Africa’s response to the coronavirus crisis could be hindered as fear of hunger and financial hardship may drive people to break stay-at-home orders, a new report has found.
The Partnership for Evidence-Based Response to Covid-19 (Perc), a consortium of global public health organisations and private sector firms, found that food and water supply would be a problem for 69 per cent of the more than 20,000 people surveyed if they had to remain at home for 14 days.

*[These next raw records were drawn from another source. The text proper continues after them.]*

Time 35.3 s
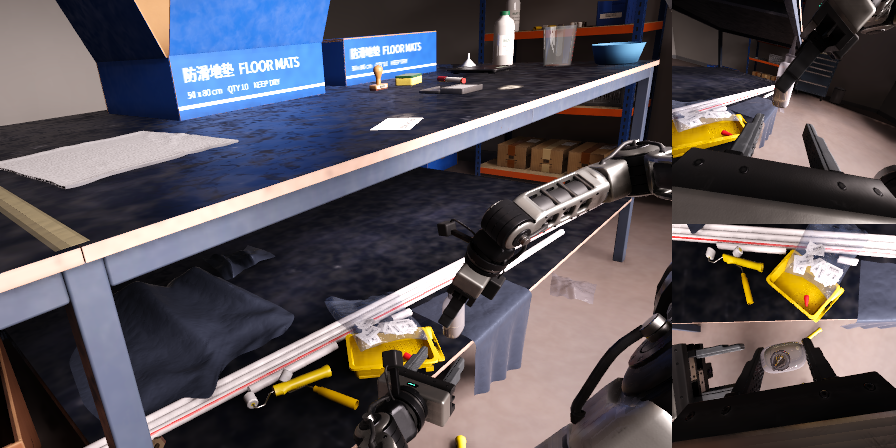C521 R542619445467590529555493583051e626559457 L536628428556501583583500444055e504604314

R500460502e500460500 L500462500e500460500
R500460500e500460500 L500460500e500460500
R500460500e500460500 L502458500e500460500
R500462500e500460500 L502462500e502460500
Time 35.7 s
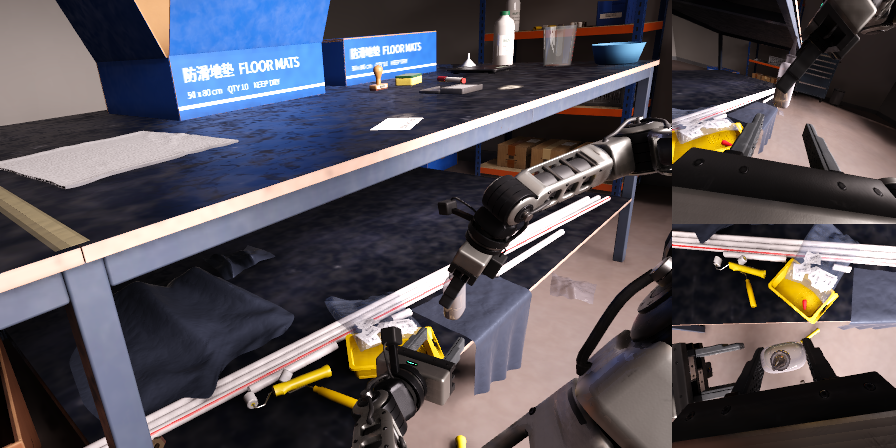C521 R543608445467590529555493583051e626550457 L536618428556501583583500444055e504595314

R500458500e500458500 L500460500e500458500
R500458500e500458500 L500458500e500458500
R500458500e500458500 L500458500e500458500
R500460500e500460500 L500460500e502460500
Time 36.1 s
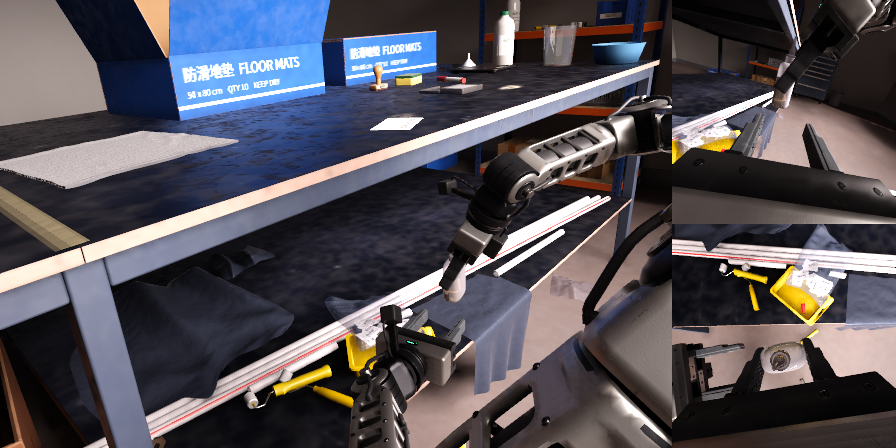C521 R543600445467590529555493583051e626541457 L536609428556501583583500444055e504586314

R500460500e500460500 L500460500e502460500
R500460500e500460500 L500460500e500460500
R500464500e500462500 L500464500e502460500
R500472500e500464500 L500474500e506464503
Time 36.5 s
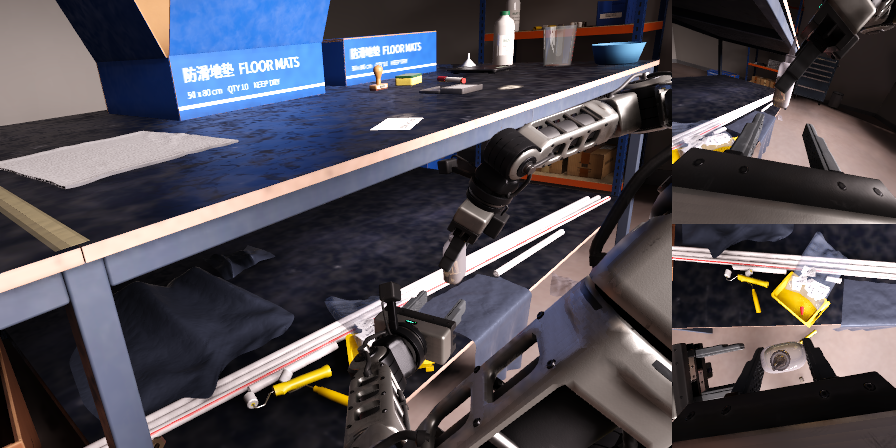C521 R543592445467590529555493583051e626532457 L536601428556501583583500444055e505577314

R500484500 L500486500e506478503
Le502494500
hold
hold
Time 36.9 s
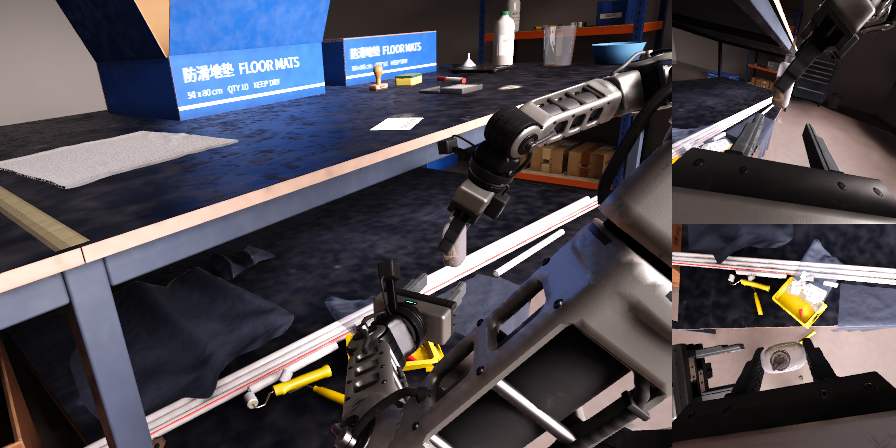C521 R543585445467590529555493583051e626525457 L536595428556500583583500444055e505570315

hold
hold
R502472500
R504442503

The study, undertaken between March 29 and April 17 in 28 cities in 20 African Union member nations, also found more than half of respondents (51 per cent) said they would run out of money during a two-week lockdown.
In Nigeria and Kenya, the report found social media users admitting to breaking stay-at-home orders to search for food.

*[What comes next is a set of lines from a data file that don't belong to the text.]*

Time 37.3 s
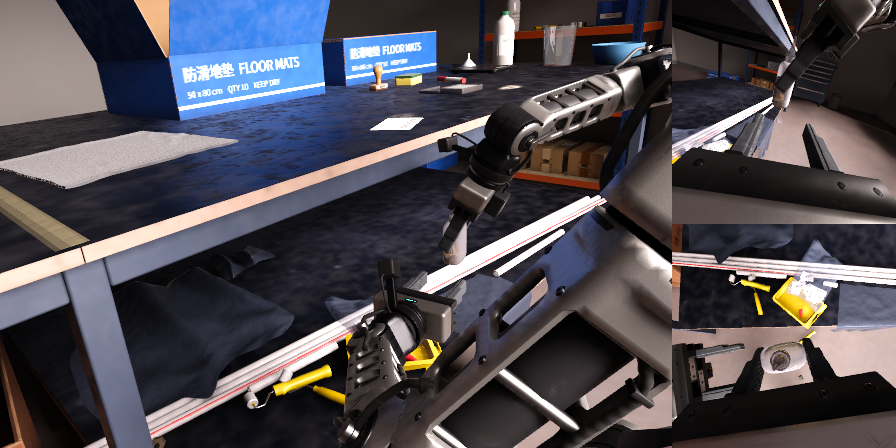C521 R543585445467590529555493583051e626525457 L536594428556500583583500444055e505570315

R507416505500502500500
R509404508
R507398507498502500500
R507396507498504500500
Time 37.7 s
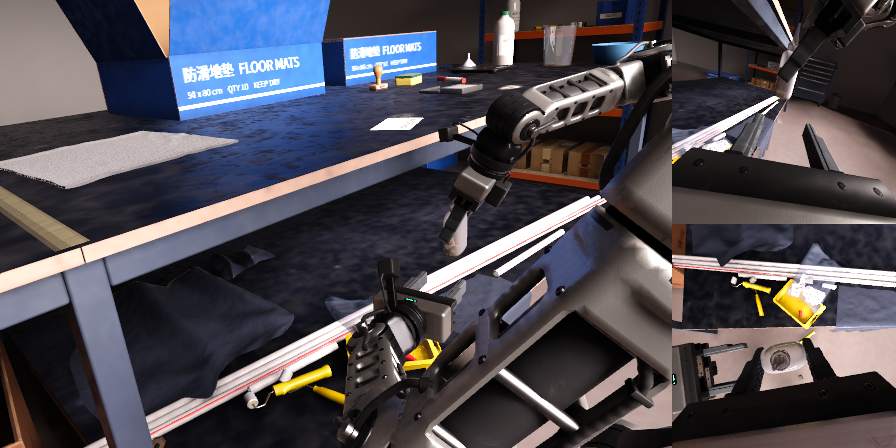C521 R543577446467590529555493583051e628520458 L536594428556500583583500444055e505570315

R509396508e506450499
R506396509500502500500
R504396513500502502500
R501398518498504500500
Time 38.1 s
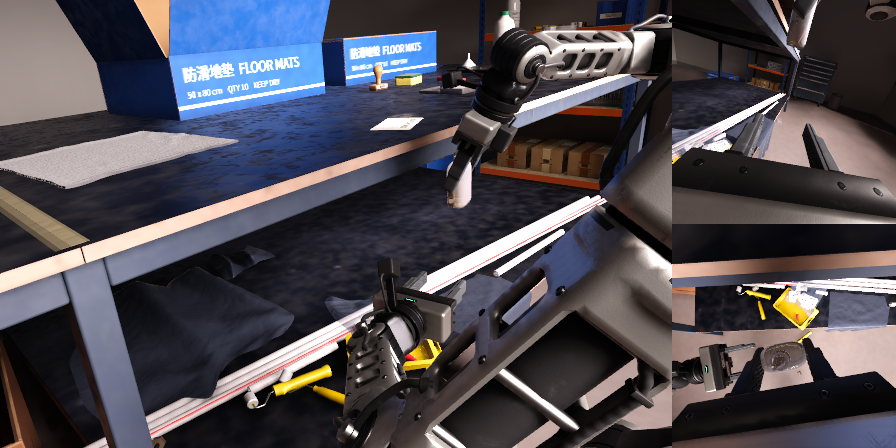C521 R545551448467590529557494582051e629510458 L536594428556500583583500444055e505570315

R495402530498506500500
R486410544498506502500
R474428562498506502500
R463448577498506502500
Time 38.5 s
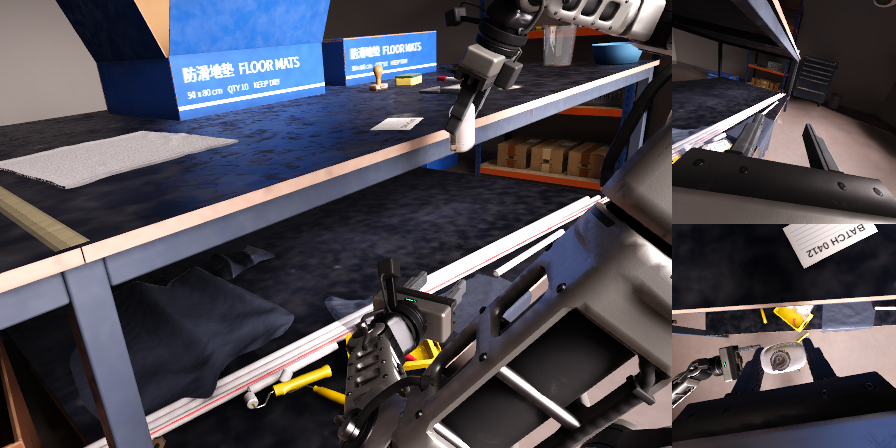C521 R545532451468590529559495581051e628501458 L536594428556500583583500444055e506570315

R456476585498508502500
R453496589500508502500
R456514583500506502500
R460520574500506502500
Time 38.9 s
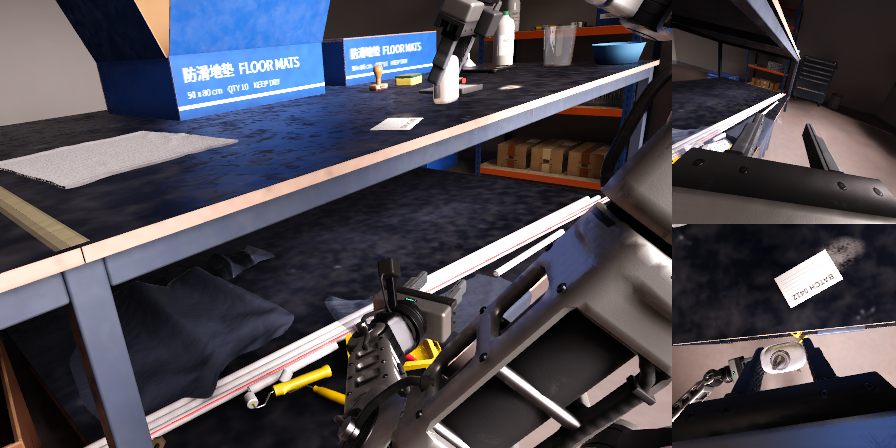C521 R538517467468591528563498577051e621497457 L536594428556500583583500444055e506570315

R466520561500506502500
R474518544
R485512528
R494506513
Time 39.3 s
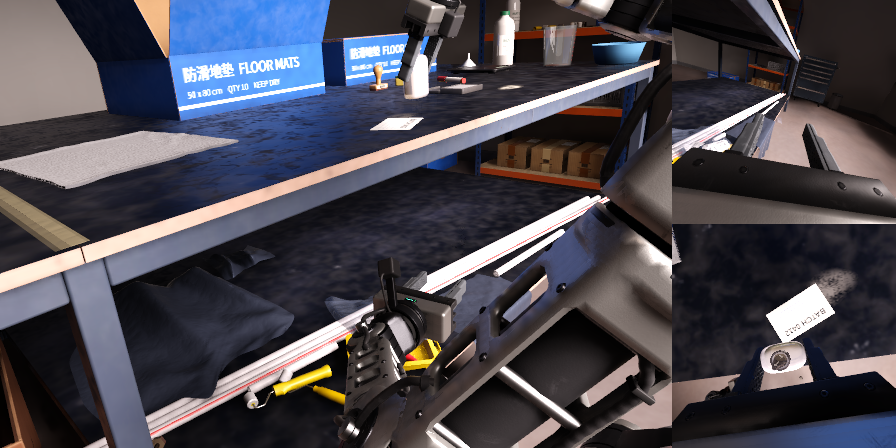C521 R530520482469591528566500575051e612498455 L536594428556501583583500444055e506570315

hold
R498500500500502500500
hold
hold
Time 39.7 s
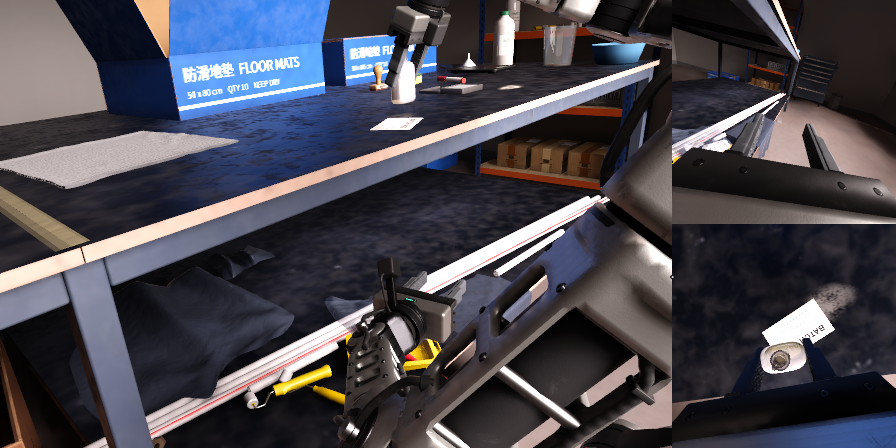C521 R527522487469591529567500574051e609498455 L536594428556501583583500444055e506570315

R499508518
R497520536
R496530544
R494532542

Governments have a balancing act to ensure the safety of their populations and protect their economies.
Dondo Mogajane, South Africa's Director-General of the National Treasury, said the economy could shrink by as much 12 per cent and unemployment could balloon to more than third of the workforce because of the effect of the virus.

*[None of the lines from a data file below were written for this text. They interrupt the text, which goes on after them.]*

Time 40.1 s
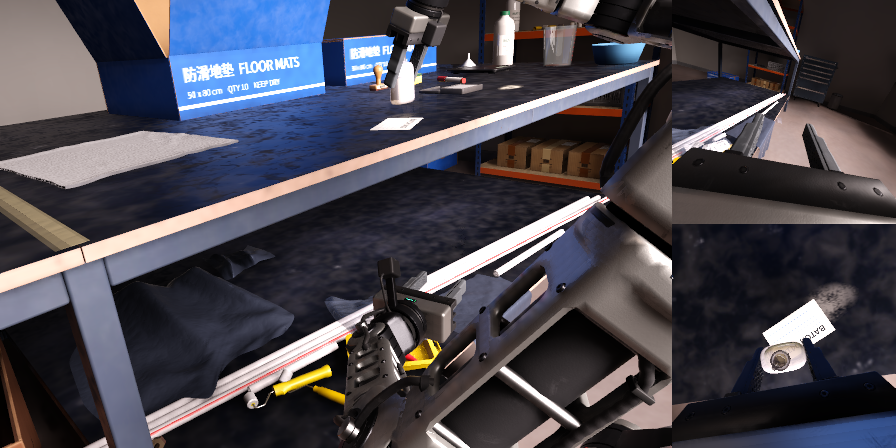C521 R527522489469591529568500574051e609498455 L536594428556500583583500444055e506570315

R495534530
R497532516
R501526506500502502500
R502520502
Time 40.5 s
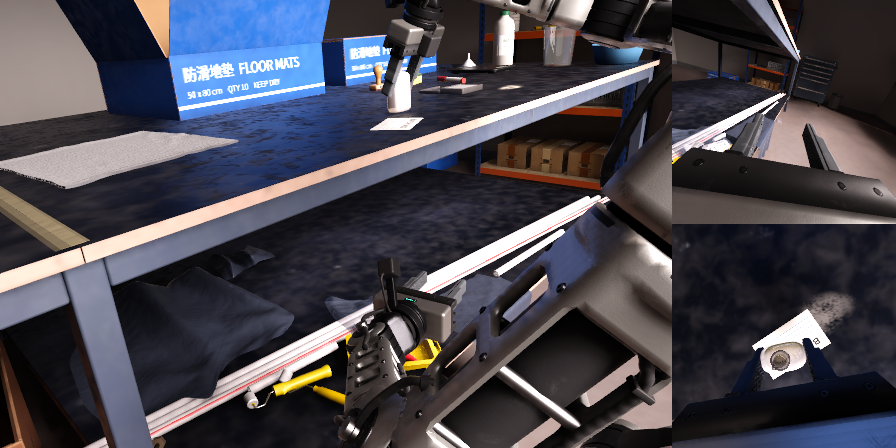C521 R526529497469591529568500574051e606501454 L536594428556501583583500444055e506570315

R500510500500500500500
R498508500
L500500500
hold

"We could even reach 40 per cent unemployment if things go the way they are. The manufacturing industry is impacted. Mining is impacted. The services sector is impacted. Look at tourism for instance, it's on its knees," Mr Mogajane told talk radio station 702 on Johannesburg.
Dr Tom Frieden, president and chief executive of public health initiative Resolve to Save Lives and former director of the US Centres for Disease Control and Prevention, urged states to use the data and public opinion gathered in the report to determine their next moves.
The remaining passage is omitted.